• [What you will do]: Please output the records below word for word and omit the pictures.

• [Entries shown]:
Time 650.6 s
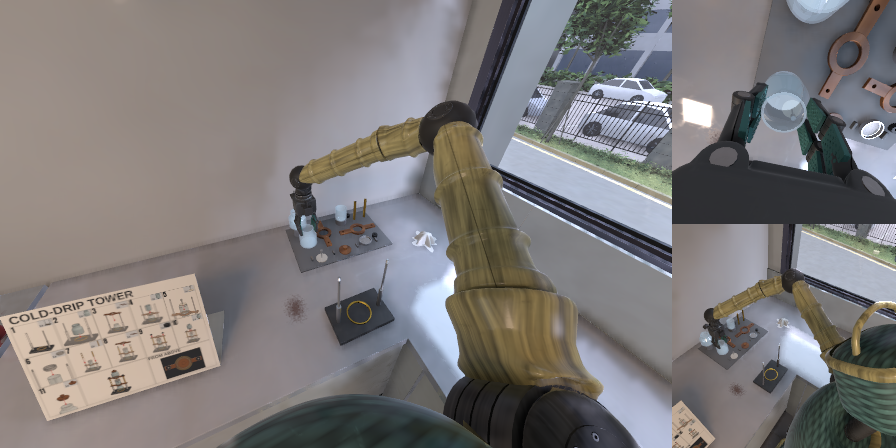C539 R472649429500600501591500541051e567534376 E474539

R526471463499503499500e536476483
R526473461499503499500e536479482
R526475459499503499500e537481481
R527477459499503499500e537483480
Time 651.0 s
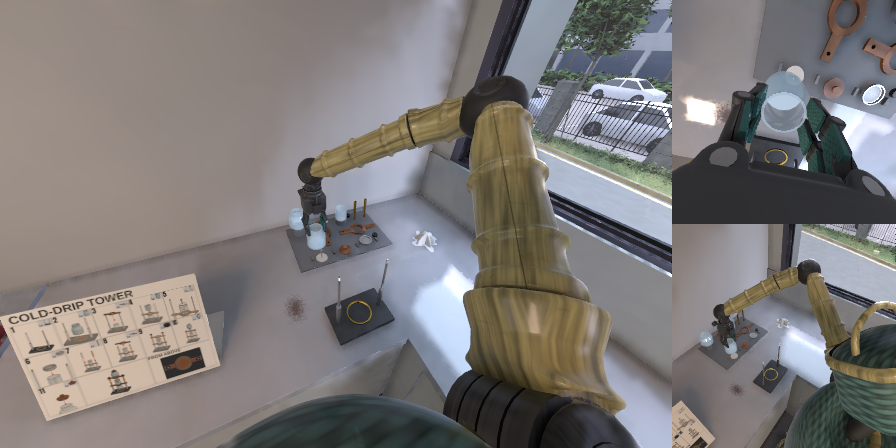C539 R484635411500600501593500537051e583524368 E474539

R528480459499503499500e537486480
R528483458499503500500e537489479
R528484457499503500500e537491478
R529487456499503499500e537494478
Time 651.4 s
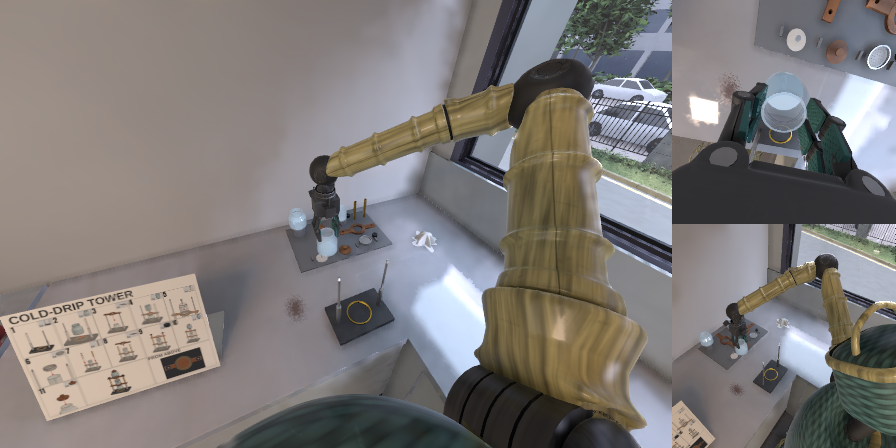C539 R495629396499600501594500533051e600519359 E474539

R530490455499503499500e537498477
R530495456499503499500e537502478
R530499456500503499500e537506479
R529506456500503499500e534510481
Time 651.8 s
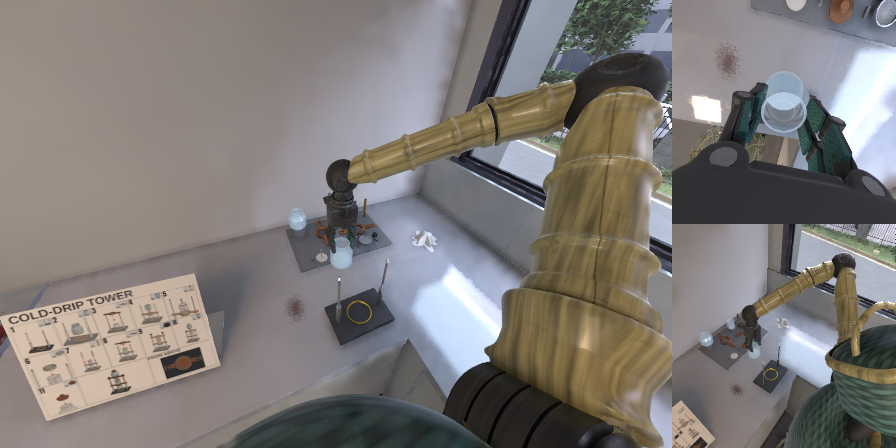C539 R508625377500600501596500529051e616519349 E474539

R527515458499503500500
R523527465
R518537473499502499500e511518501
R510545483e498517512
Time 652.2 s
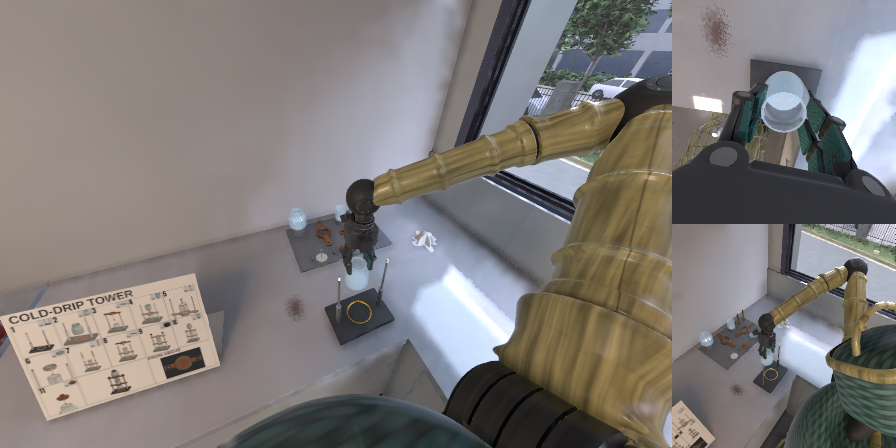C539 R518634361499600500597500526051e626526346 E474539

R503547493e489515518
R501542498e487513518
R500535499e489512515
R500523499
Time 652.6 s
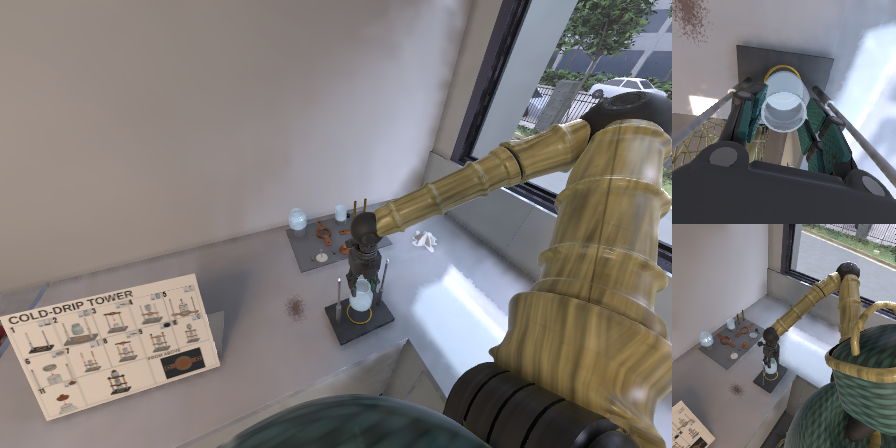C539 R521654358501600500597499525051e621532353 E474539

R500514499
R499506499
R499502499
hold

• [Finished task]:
Time 650.6 s
C539 R472649429500600501591500541051e567534376 E474539

R526471463499503499500e536476483
R526473461499503499500e536479482
R526475459499503499500e537481481
R527477459499503499500e537483480
Time 651.0 s
C539 R484635411500600501593500537051e583524368 E474539

R528480459499503499500e537486480
R528483458499503500500e537489479
R528484457499503500500e537491478
R529487456499503499500e537494478
Time 651.4 s
C539 R495629396499600501594500533051e600519359 E474539

R530490455499503499500e537498477
R530495456499503499500e537502478
R530499456500503499500e537506479
R529506456500503499500e534510481
Time 651.8 s
C539 R508625377500600501596500529051e616519349 E474539

R527515458499503500500
R523527465
R518537473499502499500e511518501
R510545483e498517512
Time 652.2 s
C539 R518634361499600500597500526051e626526346 E474539

R503547493e489515518
R501542498e487513518
R500535499e489512515
R500523499
Time 652.6 s
C539 R521654358501600500597499525051e621532353 E474539

R500514499
R499506499
R499502499
hold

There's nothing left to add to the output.